La misión de observación electoral de la Organización de Estados Americanos (OEA) consideró que la violencia preelectoral influyó de manera significativa en la participación de los votantes durante los comicios presidenciales del pasado domingo.
A pesar de resaltar el profesionalismo y la solidez técnica del Instituto Nacional Electoral (INE), los observadores lamentaron los efectos negativos de la inseguridad vivida durante el periodo de campañas.
En su informe preliminar, la misión de la OEA expresó su preocupación por los incidentes de violencia ocurridos en el contexto electoral. Durante diversas reuniones, los observadores señalaron que uno de los aspectos más reiterados fue el entorno de inseguridad y temor en el que se desarrolló la campaña, así como las manifestaciones del crimen organizado en la contienda.
Los observadores reprobaron todas las formas de agresión física e intimidación que tuvieron lugar en el marco de las elecciones, las cuales buscaron influir o inhibir tanto la participación política como la organización de las elecciones en algunas entidades. Asimismo, la misión rechazó las acciones que violentaron el material y las instalaciones electorales, impidiendo llevar adelante la elección en ciertos municipios.
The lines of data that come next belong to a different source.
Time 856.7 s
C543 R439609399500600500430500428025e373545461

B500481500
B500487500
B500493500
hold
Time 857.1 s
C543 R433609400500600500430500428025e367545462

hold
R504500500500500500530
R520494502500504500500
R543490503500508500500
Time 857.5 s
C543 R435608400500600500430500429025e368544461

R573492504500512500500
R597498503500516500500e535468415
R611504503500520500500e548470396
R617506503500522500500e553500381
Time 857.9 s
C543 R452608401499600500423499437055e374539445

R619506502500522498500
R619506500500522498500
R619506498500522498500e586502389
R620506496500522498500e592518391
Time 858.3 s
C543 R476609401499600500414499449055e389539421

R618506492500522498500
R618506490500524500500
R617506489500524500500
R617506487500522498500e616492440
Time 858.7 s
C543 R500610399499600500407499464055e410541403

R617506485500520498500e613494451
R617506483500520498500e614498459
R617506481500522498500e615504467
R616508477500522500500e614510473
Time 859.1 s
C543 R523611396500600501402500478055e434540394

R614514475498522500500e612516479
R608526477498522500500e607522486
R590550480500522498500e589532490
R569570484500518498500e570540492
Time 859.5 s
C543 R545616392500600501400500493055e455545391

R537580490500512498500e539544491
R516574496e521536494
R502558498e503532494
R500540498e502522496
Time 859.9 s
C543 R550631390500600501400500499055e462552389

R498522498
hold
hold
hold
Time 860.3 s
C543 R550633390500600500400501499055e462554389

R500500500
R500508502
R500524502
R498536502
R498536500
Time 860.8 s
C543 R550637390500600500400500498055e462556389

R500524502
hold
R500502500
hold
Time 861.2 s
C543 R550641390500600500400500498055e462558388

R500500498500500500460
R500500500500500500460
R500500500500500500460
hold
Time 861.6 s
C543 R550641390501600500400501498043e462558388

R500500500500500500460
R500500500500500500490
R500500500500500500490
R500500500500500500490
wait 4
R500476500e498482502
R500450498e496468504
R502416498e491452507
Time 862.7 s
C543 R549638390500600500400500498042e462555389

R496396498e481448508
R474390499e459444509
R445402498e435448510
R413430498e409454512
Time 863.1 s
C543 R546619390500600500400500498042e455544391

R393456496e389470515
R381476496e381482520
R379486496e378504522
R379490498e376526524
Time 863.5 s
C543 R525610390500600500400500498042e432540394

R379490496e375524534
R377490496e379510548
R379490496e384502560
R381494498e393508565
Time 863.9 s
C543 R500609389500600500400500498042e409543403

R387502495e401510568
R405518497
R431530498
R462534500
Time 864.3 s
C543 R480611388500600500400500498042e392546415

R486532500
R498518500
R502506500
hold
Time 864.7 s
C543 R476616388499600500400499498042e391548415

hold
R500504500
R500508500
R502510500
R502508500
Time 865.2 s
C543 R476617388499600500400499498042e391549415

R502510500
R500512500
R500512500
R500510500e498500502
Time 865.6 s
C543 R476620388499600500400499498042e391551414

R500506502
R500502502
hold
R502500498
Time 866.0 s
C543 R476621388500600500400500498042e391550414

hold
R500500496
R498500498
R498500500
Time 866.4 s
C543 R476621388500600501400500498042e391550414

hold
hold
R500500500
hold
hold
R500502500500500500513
Según la OEA, la violencia afectó a todos los partidos políticos, lo que sin duda influyó en el número de electores que acudieron a las urnas. De acuerdo con datos del INE, la participación electoral fue del 60.2 por ciento, la segunda más baja registrada en los últimos 30 años. En comparación, la participación en 2018 fue del 63.4 por ciento y en el año 2000 alcanzó el 63.9 por ciento, mientras que el récord de mayor participación ciudadana se mantiene en los comicios de 1994 con un 77.1 por ciento.
El informe también destacó que antes del pasado domingo se registraron 23 asesinatos, incluyendo nueve candidatos, cuatro precandidatos y mil 25 personas aspirantes. Durante el cierre de las campañas y en los días subsiguientes, dos candidatos más fueron asesinados.
Este ambiente de violencia llevó a que algunos partidos políticos decidieran no presentar candidaturas en ciertos municipios y a que un alto número de candidatos, candidatas y funcionarios electorales renunciaran por razones de seguridad.
La OEA subrayó que esta pérdida de opciones políticas y la abstención de candidatos de hacer campaña afectaron el derecho a un voto informado. En promedio, el 95 por ciento de las agresiones a aspirantes fueron contra quienes buscaban ser electos a cargos municipales, lo cual podría estar relacionado con una baja confianza en las fuerzas de seguridad locales.
El informe preliminar de la misión advirtió que «la peor forma de sacar a una persona de la contienda es su asesinato», ya que esto viola tanto el derecho a la vida como el de participación política. Consideraron que esta problemática debe abordarse de manera sistemática y diferenciada, reconociendo que la violencia política no es un fenómeno nuevo en México.
En contraste, la OEA reconoció aspectos positivos de las elecciones, como la alta participación de mujeres como funcionarias de casilla (61 por ciento), lo que refleja su compromiso democrático. Además, se destacó la expansión del voto para personas privadas de su libertad sin sentencia y el voto anticipado para personas con discapacidad, así como las acciones afirmativas en beneficio de personas indígenas y afromexicanas. Estos avances son considerados pasos importantes hacia la inclusión y el fortalecimiento de la democracia en México.